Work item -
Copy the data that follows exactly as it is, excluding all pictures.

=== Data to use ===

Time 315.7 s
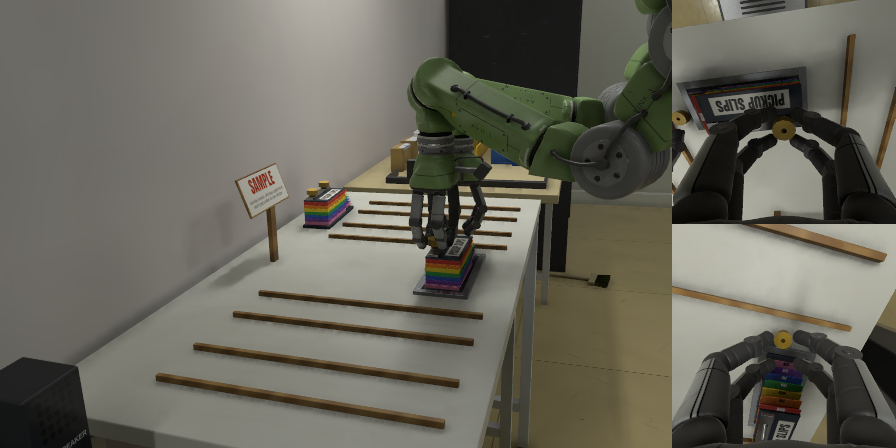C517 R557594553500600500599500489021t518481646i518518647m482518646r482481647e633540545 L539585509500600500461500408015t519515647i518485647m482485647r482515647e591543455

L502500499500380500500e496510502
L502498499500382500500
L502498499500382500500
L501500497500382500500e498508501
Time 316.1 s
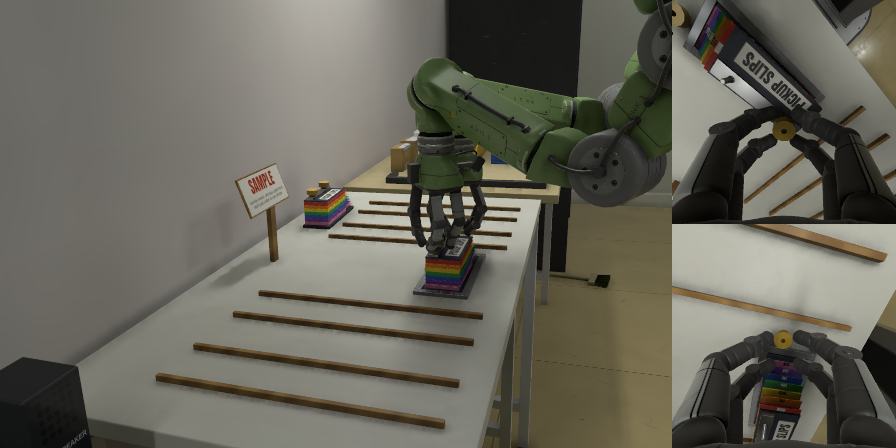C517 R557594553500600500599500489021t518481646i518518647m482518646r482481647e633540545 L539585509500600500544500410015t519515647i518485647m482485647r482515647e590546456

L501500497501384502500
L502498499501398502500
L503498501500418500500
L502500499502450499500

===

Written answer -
Time 315.7 s
C517 R557594553500600500599500489021t518481646i518518647m482518646r482481647e633540545 L539585509500600500461500408015t519515647i518485647m482485647r482515647e591543455

L502500499500380500500e496510502
L502498499500382500500
L502498499500382500500
L501500497500382500500e498508501
Time 316.1 s
C517 R557594553500600500599500489021t518481646i518518647m482518646r482481647e633540545 L539585509500600500544500410015t519515647i518485647m482485647r482515647e590546456

L501500497501384502500
L502498499501398502500
L503498501500418500500
L502500499502450499500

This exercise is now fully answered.